2) the weighting coefficients for determining the hyper-parameters in the training process, such as weighting coefficient, segmentation loss and generation loss of image space, are all 1.0, while the generation loss weighting coefficient of semantic space is 0.1, and the iteration number is 2 x 10⁴Learning rate of 2X 10^-4Application to splitting subnetworks, etc.;

3) randomly initializing parameters of the symmetric self-adaptive model, and dividing a data set, wherein 80% of the data set is used as a training set, and 20% of the data set is used as a testing set;

4) the project code is run every fixed number of iterations (2 × 10)³) And saving the model and the visualization result.

5) And outputting a final segmentation result, properly adjusting the hyper-parameters according to the result, and optimizing a model training result.

And 4, step 4: and predicting the image classification result by the model.

And (4) inputting the target domain test image into the model stored in the step (3), outputting a segmentation test index and displaying a final image segmentation result.

The cross-modal medical image segmentation method based on the symmetric adaptive network provided by the invention is described in detail above. It should be noted that there are many ways to implement the technical solution, and the above description is only a preferred embodiment of the present invention, and is only used for helping to understand the method and the core idea of the present invention; meanwhile, for a person skilled in the art, modifications and adjustments based on the core idea of the present invention shall be considered as the protection scope of the present invention. In view of the foregoing, it is intended that the present disclosure not be considered as limiting, but rather that the scope of the invention be limited only by the appended claims.

Claims

1. A cross-modal medical image segmentation method based on a symmetric adaptive network is characterized by comprising the following steps:

2. The symmetric adaptive network-based cross-modal medical image segmentation method according to claim 1, wherein the preprocessing of step (1) is implemented as follows:

3. The method of claim 1, wherein the symmetric adaptive network of step (2) comprises a shared encoder (E), two domain-specific decoders (U)_s，U_t) And a pixel-level classifier (C); the shared encoder and the two domain-specific decoders form two symmetrical conversion sub-networks for converting the image from the source domain to the target domain and vice versa, respectively; the shared encoder and pixel-level classifier in turn constitute a segmentation subnetwork.
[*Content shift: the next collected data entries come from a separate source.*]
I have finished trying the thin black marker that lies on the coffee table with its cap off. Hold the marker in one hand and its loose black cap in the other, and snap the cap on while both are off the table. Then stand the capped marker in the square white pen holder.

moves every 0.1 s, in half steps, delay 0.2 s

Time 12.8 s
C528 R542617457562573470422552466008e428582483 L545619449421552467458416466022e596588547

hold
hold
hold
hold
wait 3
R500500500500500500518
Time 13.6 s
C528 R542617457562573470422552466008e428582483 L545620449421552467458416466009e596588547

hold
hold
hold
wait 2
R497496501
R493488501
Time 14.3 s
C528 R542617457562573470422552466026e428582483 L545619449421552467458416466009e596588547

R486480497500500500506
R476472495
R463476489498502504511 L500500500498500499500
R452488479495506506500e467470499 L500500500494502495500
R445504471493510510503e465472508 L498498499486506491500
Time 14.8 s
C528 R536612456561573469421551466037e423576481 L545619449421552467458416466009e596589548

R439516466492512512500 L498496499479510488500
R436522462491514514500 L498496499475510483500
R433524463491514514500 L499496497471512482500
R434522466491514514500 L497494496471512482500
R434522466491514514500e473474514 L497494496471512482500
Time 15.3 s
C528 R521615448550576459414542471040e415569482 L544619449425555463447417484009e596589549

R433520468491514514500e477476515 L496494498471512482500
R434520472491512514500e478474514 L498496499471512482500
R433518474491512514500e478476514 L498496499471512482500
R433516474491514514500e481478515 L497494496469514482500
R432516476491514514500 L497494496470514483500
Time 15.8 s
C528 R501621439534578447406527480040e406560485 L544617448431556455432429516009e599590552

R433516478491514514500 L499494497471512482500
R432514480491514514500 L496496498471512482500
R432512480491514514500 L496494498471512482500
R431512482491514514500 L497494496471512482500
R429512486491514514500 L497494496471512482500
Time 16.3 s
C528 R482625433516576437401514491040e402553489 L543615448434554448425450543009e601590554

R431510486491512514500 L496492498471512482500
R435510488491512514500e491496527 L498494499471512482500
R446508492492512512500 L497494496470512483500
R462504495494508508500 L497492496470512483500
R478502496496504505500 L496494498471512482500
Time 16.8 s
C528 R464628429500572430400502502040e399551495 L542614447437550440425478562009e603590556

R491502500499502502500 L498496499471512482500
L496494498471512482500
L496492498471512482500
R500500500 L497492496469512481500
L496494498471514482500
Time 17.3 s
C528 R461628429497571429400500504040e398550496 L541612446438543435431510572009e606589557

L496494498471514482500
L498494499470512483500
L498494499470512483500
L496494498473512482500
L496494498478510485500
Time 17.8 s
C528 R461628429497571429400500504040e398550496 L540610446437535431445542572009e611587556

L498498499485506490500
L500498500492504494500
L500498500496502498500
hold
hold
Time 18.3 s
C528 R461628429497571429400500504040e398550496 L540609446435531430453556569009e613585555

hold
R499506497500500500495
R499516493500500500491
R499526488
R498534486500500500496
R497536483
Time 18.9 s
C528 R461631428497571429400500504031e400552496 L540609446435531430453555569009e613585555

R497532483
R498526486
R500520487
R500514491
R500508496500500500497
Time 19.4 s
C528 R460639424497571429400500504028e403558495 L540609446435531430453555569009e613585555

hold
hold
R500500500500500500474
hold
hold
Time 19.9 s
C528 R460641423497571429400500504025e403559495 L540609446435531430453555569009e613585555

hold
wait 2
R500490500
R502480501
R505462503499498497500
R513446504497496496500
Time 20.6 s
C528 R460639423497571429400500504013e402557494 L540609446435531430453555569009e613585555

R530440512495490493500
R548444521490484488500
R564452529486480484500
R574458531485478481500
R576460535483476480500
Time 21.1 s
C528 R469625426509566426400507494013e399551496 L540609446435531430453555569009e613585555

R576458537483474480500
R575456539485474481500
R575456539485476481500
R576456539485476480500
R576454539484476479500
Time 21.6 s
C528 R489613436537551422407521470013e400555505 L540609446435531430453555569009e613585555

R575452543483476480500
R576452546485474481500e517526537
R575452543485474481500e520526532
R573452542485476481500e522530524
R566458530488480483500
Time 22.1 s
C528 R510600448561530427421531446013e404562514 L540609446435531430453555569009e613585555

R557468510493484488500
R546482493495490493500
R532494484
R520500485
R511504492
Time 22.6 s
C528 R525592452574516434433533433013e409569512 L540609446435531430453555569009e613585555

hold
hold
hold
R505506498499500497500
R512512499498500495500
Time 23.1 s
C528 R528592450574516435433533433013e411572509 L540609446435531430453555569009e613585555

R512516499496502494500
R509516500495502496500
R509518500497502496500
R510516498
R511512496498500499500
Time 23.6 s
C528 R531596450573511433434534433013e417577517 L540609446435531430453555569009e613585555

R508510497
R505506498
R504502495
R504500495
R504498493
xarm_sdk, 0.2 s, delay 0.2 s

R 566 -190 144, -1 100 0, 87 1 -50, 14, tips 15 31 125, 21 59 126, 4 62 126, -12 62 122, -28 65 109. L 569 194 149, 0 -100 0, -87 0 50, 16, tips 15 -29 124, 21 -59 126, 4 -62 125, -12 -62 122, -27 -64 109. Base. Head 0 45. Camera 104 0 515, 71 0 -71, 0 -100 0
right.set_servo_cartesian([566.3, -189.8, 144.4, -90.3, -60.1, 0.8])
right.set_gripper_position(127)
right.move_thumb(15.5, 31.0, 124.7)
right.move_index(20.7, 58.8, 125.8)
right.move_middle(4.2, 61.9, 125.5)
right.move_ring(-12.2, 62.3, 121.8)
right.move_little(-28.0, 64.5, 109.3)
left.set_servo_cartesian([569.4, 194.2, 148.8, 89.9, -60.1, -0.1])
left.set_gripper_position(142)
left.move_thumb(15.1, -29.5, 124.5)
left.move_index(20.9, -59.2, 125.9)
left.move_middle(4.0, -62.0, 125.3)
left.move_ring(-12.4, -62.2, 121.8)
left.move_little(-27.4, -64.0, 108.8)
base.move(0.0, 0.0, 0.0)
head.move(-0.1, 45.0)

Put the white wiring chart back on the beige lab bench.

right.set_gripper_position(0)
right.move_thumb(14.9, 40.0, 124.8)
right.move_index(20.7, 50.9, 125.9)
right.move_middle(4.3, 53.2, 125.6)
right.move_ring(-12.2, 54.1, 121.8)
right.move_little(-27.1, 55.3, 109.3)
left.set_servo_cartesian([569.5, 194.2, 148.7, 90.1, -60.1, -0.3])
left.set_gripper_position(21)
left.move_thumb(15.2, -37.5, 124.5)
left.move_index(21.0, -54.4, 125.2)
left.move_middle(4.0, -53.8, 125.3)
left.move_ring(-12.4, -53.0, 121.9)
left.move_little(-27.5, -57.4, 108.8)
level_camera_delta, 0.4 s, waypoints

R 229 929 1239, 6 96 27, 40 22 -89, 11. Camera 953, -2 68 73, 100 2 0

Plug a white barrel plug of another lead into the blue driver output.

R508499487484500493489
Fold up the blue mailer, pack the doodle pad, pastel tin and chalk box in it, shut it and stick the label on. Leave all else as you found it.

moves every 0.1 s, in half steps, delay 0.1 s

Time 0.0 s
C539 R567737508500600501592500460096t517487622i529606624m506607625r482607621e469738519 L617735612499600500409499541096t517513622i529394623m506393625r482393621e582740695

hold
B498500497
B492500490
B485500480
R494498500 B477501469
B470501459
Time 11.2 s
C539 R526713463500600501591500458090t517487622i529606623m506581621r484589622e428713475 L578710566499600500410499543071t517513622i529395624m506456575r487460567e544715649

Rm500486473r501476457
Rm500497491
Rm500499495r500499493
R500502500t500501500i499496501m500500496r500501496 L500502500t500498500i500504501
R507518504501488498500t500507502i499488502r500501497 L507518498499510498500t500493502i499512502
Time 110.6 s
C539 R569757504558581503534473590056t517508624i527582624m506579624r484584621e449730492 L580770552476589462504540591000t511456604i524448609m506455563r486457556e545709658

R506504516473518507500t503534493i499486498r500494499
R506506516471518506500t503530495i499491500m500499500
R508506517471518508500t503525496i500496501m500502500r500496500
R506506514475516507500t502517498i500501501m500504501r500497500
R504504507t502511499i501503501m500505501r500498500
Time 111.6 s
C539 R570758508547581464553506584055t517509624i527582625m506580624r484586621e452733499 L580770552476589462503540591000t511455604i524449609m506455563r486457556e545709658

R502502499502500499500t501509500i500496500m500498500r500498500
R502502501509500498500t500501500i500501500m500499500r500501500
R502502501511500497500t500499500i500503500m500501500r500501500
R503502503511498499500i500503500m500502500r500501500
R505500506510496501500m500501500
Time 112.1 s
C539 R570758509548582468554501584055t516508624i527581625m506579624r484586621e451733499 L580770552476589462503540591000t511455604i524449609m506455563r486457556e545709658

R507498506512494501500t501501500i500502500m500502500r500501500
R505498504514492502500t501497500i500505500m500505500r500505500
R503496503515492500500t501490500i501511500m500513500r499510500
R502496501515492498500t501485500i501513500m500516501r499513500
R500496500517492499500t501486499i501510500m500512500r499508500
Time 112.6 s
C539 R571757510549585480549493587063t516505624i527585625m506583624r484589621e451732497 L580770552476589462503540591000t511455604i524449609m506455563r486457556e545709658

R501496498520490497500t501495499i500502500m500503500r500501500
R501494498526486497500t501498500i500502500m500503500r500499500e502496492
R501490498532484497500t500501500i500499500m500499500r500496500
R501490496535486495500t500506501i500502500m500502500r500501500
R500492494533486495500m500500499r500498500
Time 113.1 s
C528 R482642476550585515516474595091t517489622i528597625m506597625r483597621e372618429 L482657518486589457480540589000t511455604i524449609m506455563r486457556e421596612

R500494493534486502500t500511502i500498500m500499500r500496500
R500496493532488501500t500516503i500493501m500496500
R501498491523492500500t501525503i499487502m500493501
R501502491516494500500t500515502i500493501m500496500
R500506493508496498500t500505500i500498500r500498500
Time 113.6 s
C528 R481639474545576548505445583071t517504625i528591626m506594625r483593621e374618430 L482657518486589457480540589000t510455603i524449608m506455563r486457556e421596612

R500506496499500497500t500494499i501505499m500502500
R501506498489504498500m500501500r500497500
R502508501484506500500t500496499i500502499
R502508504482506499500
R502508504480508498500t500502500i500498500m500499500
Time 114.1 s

4. The method of claim 3, wherein one encoder is shared between the transformation sub-network and the segmentation sub-network, all cross-domain generation loss is propagated back to the shared encoder, and bidirectional proximity of feature distribution of the source domain and the target domain is constrained, so as to reduce distribution difference between the two domains, and the cross-domain generation loss is:

wherein D is_sAnd D_tRespectively representing distinguished originalsAn image, a source domain discriminator and a target domain discriminator for generating the image;

reconstruction loss of source and target domains:

5. The method for cross-modal medical image segmentation based on the symmetric adaptive network according to claim 1, wherein the step (2) of mining rich semantic information by using images of different styles is implemented as follows:

wherein, y^sA sample label representing a source domain image; c_iRepresenting pixel-level classifiers applied to different hierarchical feature maps;

wherein D is_piAnd a discriminator for discriminating which domain the prediction graph is derived from in order to divide the different levels.

6. The symmetric adaptive network-based cross-modal medical image segmentation method according to claim 1, wherein the step (3) comprises the steps of:

(35) and outputting a final segmentation result, adjusting the hyper-parameters according to the result, and optimizing a model training result.